Billy Gregg only had the think about the music to find his inspiration as a writer.
The senior has spent at least the last four Veterans Days playing for the high school band at the ceremony conducted by Lake Forest American Legion Post 264.
So when the Legion Post's annual Veterans Day essay contest came along this fall, Gregg thought of the music and the role it served in each of those Veterans Day ceremonies in submitting his first-ever entry.
"I went in knowing I was going to write about music since that's what I have always connected to Veterans Day," said Gregg, who has played an instrument since the fifth grade, the bass clarinet since sixth. "It came naturally to me.
Gregg was awarded first place for his essay and $1,000, which he will donate in portions to the high school band program, debate and Scholastic Bowl.
"Everything needs money and I wanted to be able to help the band program and all the rest of the activities," he said.
Second place went to Sam Tauke, who received $500 and third to Lauren McCabe, who received $250.
The other Lake Forest students who entered the contest included: Sabrina Acker, Kurt Blumeyer, Ryan Burns, Molly Carr, Richard Daniels, Allie Danneker, Cameron Douglass, Hope Goldman, Cordelia Grob, Abbi Kordell, John Muscarello, Mukesh Nadam, Anna Noronha, Cat Perino, Gabriela Perino, Joseph Santello, Jeffery Stevens, Stephanie Weber and Natalie Yang.
Here is Gregg's winning essay.
By Billy Gregg
Life, Liberty and the Pursuit of Happiness.
The idea that human beings are entitled to these basic rights has come a long way since it was first explored by John Locke and other enlightenment philosophers in the 17th and 18th centuries. No country, no society, has ever achieved as much as the United States of America in terms of fulfilling these ideals.
That being said, the United States would never have evolved into the bastion of freedom and justice that it is today without the sacrifices made by its protectors, living and dead.

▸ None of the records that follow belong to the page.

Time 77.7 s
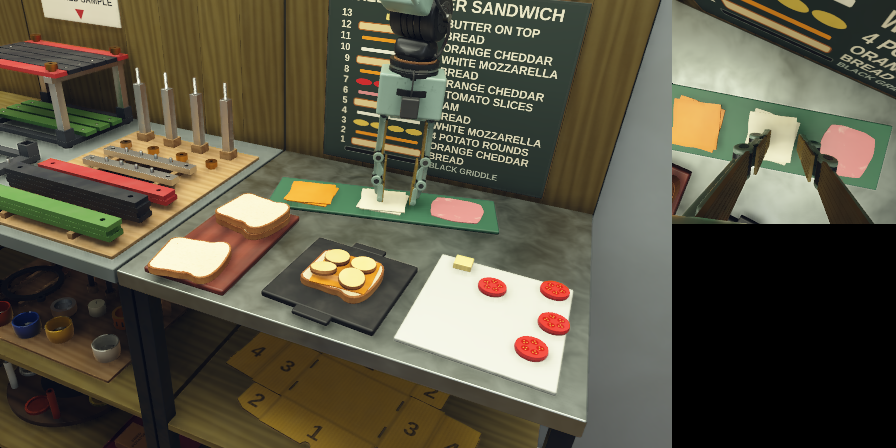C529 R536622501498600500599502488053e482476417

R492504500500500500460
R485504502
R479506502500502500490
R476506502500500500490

Veterans Day is about acknowledging that, without the bravery and devotion of the men and women who have served, and continue to serve each and every one of us, the preservation of this great nation would be impossible. In this way, we owe everything to our Veterans. We owe them our freedom and our Democratic form of government; we owe them our lives.
As a member of the Lake Forest High School Band, the celebration of Veterans Day has been particularly poignant for me. My most vivid memories of past ceremonies focus on one song in particular: the Armed Forces Salute.

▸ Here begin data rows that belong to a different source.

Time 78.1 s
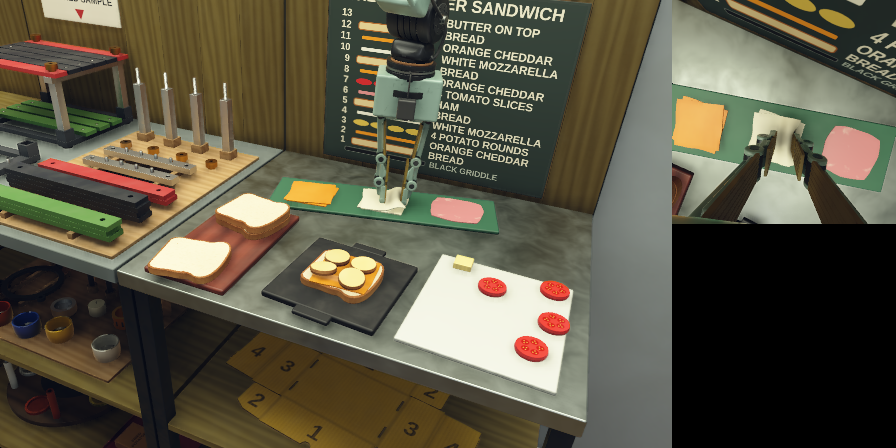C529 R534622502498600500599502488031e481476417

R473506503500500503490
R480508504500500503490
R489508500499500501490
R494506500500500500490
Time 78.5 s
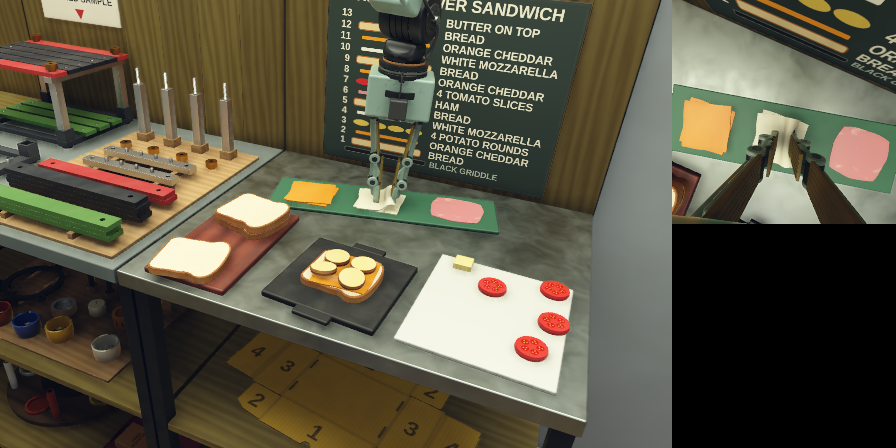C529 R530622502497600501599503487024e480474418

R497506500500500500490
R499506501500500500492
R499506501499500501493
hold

This piece is a medley of the Anthems of the different branches of service, and during the song, Veterans stand to be recognized as the Anthems for their respective services are played. No facet of Veterans Day has ever resonated with me to the same degree as seeing the pride shine in the eyes of these men and women as they are acknowledged for their incredible service.

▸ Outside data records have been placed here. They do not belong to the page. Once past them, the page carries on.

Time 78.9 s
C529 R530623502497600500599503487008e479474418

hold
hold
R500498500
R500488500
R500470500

Beyond that, other songs serve to bring out some of the best qualities of America. The lyrical melodies of America the Beautiful sing of beauty and freedom, while the powerful marches that we owe to the iconic John Phillip Sousa, and other great American composers, such as The Stars and Stripes Forever and Hands Across the Sea inspire feelings of patriotism.
In this way, we are given the opportunity to honor our Veterans by representing the qualities of America that they defended through a medium as profound as music.
Even though we do so much to thank our Veterans for their steadfast defense of our nation, Veterans Day is also about realizing that it is impossible to properly thank our servicemen and women for their unflagging valor and determination. There is nothing that we can do for our Veterans that could possibly offset our tremendous debt to them.
So, what does Veterans Day mean to me?
It means recognition, reflection, and patriotism, but it also means music, and the pride shining in the eyes of men and women to whom we owe everything.